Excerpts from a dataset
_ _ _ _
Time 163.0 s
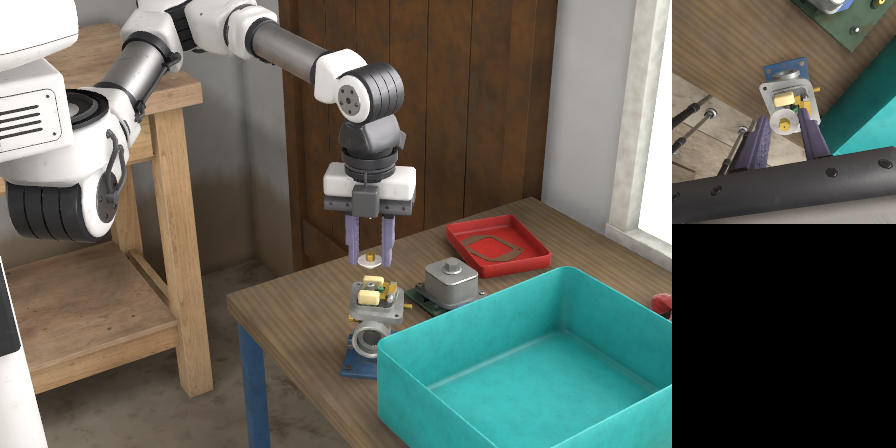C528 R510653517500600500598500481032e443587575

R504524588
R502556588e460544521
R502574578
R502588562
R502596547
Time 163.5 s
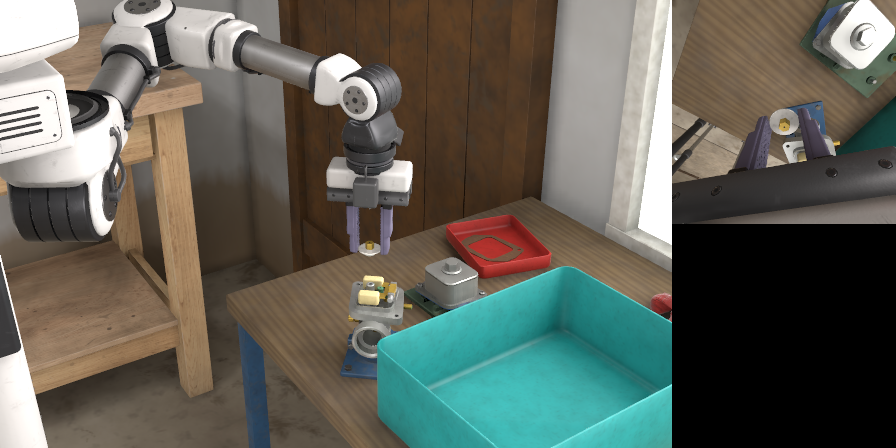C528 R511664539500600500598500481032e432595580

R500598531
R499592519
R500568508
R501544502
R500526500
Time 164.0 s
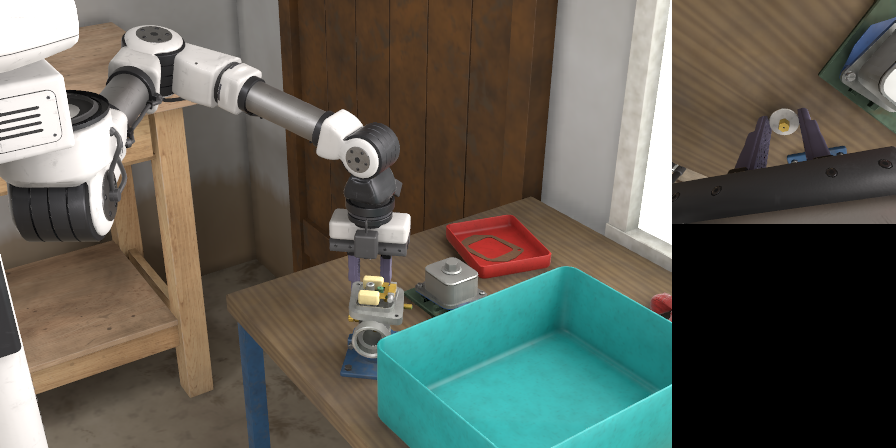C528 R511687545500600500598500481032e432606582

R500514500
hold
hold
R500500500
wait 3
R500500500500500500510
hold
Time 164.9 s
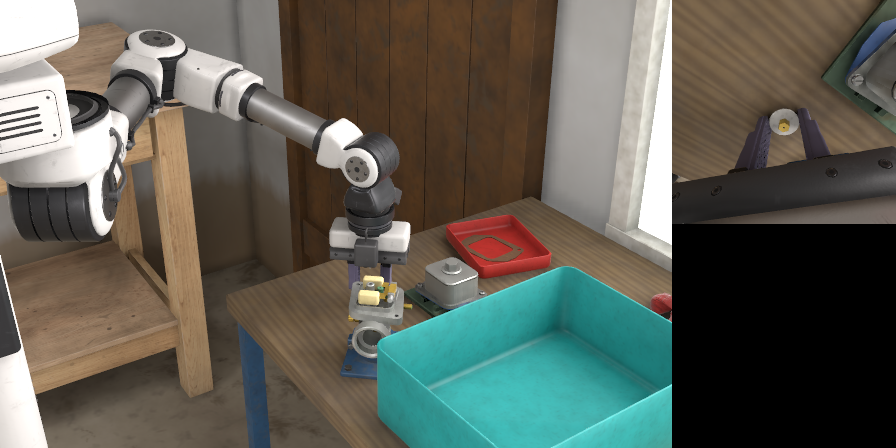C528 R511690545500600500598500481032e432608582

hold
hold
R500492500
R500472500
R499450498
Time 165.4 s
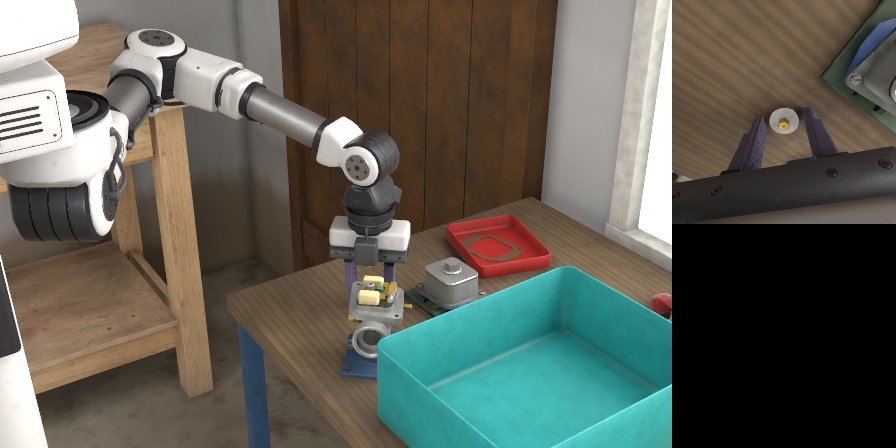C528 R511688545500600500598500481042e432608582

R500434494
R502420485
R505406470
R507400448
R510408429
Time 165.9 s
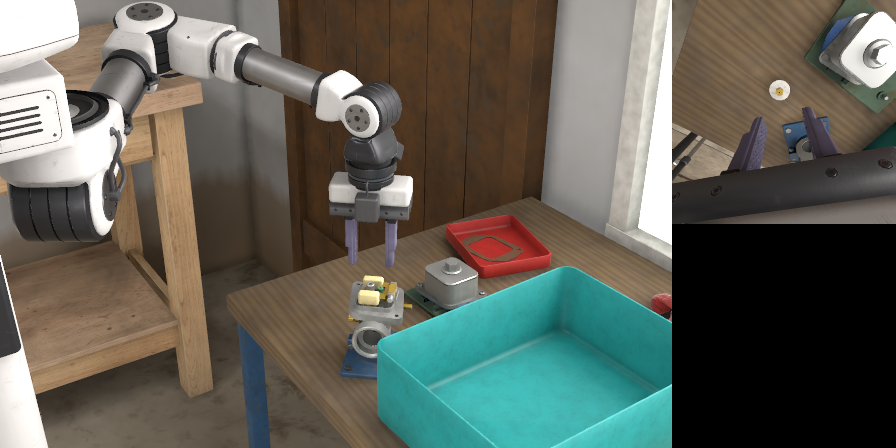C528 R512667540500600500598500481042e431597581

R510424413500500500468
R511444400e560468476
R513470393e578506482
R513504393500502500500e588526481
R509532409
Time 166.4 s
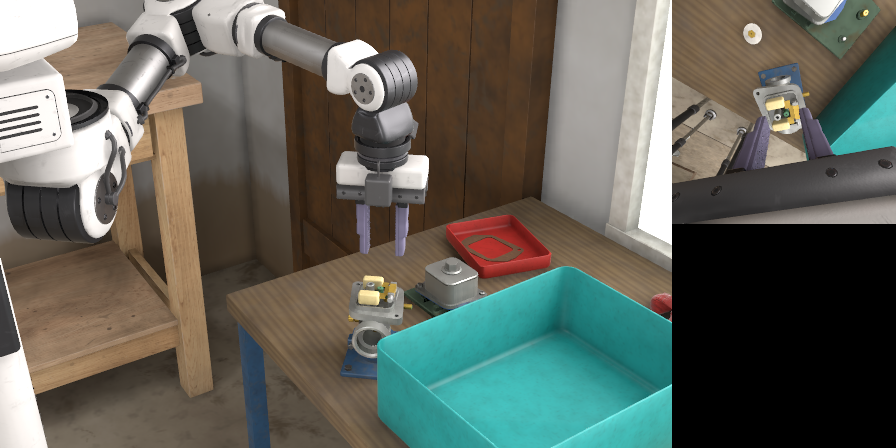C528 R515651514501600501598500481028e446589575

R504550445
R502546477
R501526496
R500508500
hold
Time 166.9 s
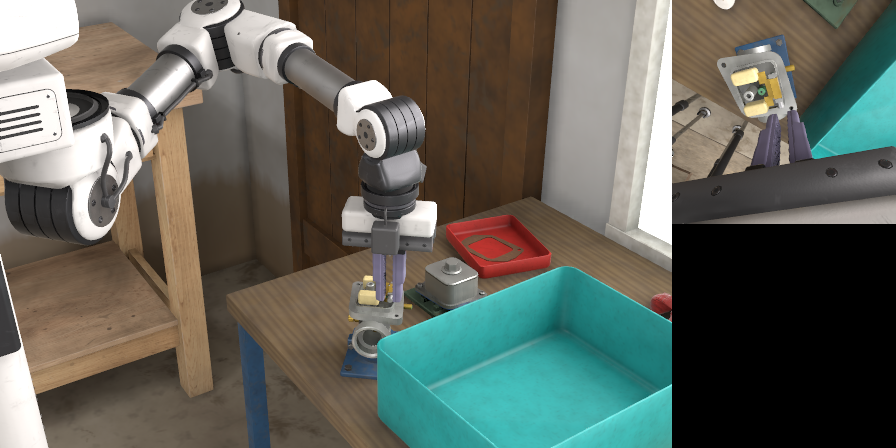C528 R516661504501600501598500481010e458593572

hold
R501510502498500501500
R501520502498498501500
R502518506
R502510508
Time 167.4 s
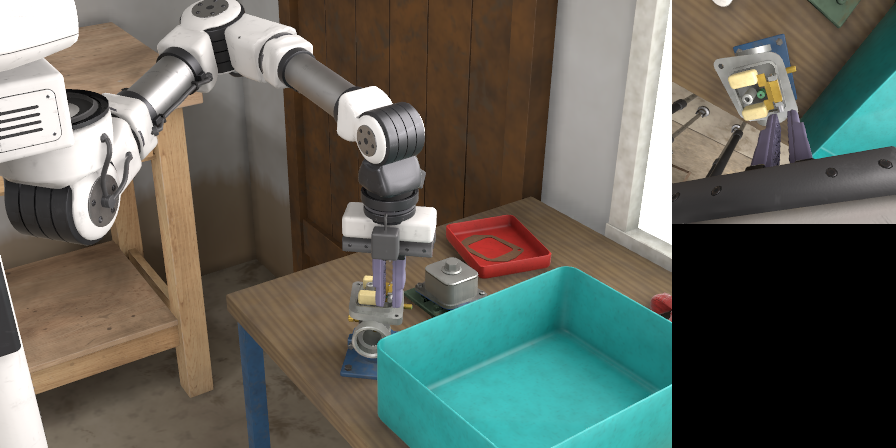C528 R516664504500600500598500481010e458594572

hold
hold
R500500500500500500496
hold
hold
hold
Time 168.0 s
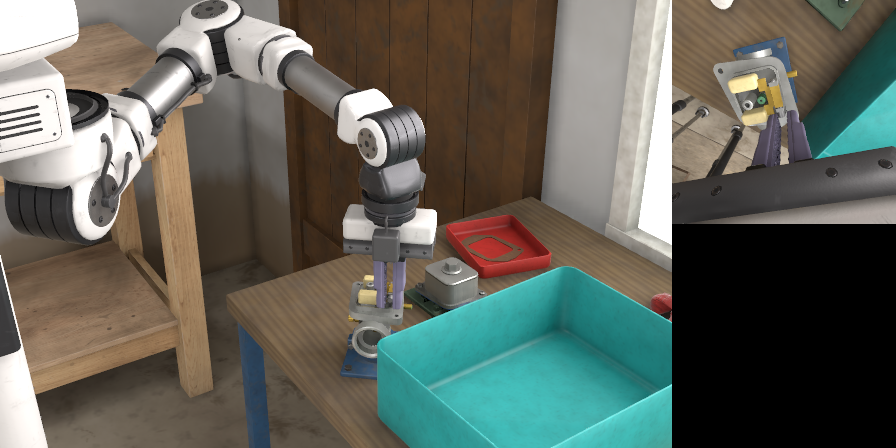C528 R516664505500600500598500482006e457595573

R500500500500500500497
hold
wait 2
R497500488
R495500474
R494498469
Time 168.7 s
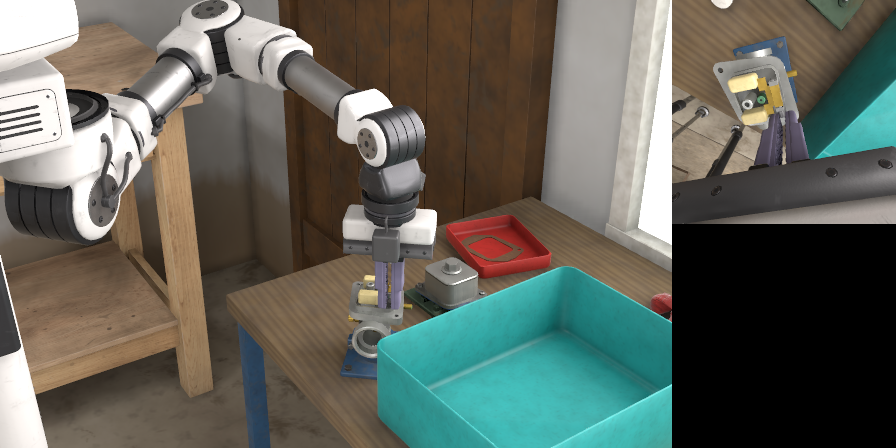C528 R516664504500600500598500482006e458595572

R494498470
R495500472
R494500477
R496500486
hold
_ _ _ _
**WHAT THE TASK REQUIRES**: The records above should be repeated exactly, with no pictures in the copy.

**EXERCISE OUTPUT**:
Time 163.0 s
C528 R510653517500600500598500481032e443587575

R504524588
R502556588e460544521
R502574578
R502588562
R502596547
Time 163.5 s
C528 R511664539500600500598500481032e432595580

R500598531
R499592519
R500568508
R501544502
R500526500
Time 164.0 s
C528 R511687545500600500598500481032e432606582

R500514500
hold
hold
R500500500
wait 3
R500500500500500500510
hold
Time 164.9 s
C528 R511690545500600500598500481032e432608582

hold
hold
R500492500
R500472500
R499450498
Time 165.4 s
C528 R511688545500600500598500481042e432608582

R500434494
R502420485
R505406470
R507400448
R510408429
Time 165.9 s
C528 R512667540500600500598500481042e431597581

R510424413500500500468
R511444400e560468476
R513470393e578506482
R513504393500502500500e588526481
R509532409
Time 166.4 s
C528 R515651514501600501598500481028e446589575

R504550445
R502546477
R501526496
R500508500
hold
Time 166.9 s
C528 R516661504501600501598500481010e458593572

hold
R501510502498500501500
R501520502498498501500
R502518506
R502510508
Time 167.4 s
C528 R516664504500600500598500481010e458594572

hold
hold
R500500500500500500496
hold
hold
hold
Time 168.0 s
C528 R516664505500600500598500482006e457595573

R500500500500500500497
hold
wait 2
R497500488
R495500474
R494498469
Time 168.7 s
C528 R516664504500600500598500482006e458595572

R494498470
R495500472
R494500477
R496500486
hold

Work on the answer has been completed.